Меня мыли в ванне раз в неделю: приятно-душный запах колонки, веселый пар, сморщенные после мытья кончики пальцев, которые я называл «старички и старушки», ощущение особой, праздничной чистоты «после купания».
Кухня — она же столовая. Тогда есть на кухне было вовсе не принято, но уж больно малы были у нас комнаты, и родители пошли на такое вольнодумство. Древтрестовский буфет с ребристыми стеклышками, стол, стулья. Плита в кухне, иначе не скажешь, царила. Черная, с блестящими конфорками, медной, кажется двойной, дверцей с красивой литой ручкой и листом латуни под ней, большими кастрюлями. Рядом — вкусно пахнущие студеной свежестью дрова и для растопки газета, щепки и кора, благоухавшая пронзительным, до сих пор не забытым ароматом детства. Дрова приносил дворник — без лифта на четвертый этаж. Телефона не существовало. Почему-то в «надстройке» с этим делом обстояло еще хуже, чем в других домах, и даже входящему в славу писателю телефон не провели. Да и вообще телефон тогда не ощущался необходимостью, скорее признаком «положения».

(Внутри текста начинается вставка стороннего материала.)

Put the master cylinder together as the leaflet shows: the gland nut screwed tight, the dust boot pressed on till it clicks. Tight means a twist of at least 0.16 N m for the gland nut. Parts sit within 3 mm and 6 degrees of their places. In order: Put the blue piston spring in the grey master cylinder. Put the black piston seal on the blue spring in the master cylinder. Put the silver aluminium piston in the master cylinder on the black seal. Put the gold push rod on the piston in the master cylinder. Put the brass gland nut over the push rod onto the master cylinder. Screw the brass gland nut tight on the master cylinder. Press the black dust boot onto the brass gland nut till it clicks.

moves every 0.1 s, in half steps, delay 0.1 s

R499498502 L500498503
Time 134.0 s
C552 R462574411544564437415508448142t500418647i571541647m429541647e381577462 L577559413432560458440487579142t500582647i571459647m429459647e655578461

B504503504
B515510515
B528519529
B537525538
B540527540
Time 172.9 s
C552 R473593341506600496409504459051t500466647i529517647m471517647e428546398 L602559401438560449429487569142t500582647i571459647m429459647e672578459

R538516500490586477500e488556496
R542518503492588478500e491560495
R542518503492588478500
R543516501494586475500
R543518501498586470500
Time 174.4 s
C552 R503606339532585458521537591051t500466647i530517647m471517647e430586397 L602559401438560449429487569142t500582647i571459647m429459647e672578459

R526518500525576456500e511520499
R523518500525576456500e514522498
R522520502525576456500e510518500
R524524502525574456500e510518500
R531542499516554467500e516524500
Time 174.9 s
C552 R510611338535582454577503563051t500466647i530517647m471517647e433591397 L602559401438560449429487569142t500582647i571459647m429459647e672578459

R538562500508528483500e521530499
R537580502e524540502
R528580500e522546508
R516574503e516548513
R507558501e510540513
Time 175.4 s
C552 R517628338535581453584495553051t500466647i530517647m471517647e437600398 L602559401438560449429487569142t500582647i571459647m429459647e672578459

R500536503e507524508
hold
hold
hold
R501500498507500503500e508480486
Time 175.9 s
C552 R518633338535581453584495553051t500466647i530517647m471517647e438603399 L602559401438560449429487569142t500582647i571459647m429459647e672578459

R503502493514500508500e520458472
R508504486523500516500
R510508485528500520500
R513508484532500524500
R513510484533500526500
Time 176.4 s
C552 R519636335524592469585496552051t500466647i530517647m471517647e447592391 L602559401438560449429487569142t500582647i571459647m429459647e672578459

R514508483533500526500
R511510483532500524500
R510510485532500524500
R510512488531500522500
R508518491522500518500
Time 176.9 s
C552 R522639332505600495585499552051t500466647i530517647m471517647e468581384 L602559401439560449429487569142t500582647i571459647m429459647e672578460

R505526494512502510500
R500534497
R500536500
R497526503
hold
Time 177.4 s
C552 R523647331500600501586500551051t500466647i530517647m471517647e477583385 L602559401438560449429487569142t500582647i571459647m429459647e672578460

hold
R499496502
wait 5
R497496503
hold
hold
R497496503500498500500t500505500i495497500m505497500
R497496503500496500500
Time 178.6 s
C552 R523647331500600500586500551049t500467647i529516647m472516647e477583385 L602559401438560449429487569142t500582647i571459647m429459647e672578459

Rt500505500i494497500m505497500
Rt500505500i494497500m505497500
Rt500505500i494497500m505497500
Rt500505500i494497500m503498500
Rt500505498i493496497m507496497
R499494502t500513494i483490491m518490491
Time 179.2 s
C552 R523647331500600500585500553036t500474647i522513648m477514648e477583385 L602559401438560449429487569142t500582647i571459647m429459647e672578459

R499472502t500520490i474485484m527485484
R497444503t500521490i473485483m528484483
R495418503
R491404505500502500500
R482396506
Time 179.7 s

И при всей относительности тогдашнего комфорта — нянька, кухарка, шофер. Сейчас не просто неловко, но и удивительно вспоминать об этом: прислуги было столько же, сколько членов семьи.
Невский проспект. Фото Брэнсона Деку. 1931
Отцу шел только двадцать шестой год, но он уже стал знаменитостью, и денег в доме было по тем временам предостаточно. Но странно: в годы всячески декларируемого демократизма столь барская жизнь никого, в том числе и отца, увлеченно писавшего о «простых советских людях», а вовсе не о богачах или состоятельных интеллектуалах, не смущала. Таких домов, как у нас, — с многочисленной «прислугой», с машиной etc. — было, наверное, не так уж мало. Но то были номенклатурные семьи с комфортом из «распределительной» системы, где все блага «распределялись». Для нас же многое стало возможным благодаря огромным по тем временам заработкам отца (правда, карточки отменили не так давно, с начала 1935 года, разные пайки еще не вышли из употребления окончательно, и отец получал их по высшей категории).
В доме народ был разный. Нянька Таня — юная и вороватая. Она, по слухам, украла подаренный мне шоколадный пистолет, который сам я съесть жалел, и врала, что его стащили крысы. От нее исходило ощущение опасности, я, скорее всего, ее только раздражал. Потом появилась другая няня — Настя, толстая и добродушная. Днем у плиты трудилась кухарка Лина, с лицом длинным, морщинистым, унылым и добрым, говорившая с презабавным эстонским акцентом: «Таккой нарротт пошелл, с ума сошелл, такой наккалльчик телайть, люлюканн таккой, мать-чеснок…» Она постоянно порывалась задавать мне утром старорежимный вопрос: «Чеффо маленьккий коссяинн кочетт?» — что настойчиво, но тщетно пресекалось мамой, радевшей о моем демократическом воспитании. Впрочем, «маленький хозяин» всегда хотел одного и того же — супа с клецками и котлет (вариант — сосисок) с макаронами. Пироги Лина пекла прямоугольные, длинные, с коричневатой блестящей корочкой. Не любила, когда за процессом наблюдали, — имела секреты. Другим коронным номером был невиданной красоты мусс, который она называла «росса-манна», — нежно-розовая, хотя, признаться, довольно безвкусная воздушная пена…
Потом оказалось, что у этой совершенно лишенной женственности и возраста, безликой женщины был тайный, но длительный и серьезный роман («Ты снай, коссяйкка, ко мне сэккотня мой челофэкк притетт…»). Как она относилась к людям, понять было трудно. Истая эстонка, бесстрастная, четко ощущавшая свое положение в доме. Но по-западному, без малейшего подобострастия, с уважением к своей профессии и соблюдением дистанции. Ничего холопского или хамского.
Время от времени в квартире сиживал шофер Леонид Васильевич — как тогда полагалось, в кожаном пальто. У меня сохранилось ощущение неведомо откуда взявшейся у него ко мне, «барчонку», любви. Однажды я «правил машиной», сидя на коленях у Леонида Васильевича, — держался за руль. Иллюзия участия была полная — «газик» ехал быстро. И ощущение тепла и доброты от этого человека, совершенно мне непонятного, так и осталось.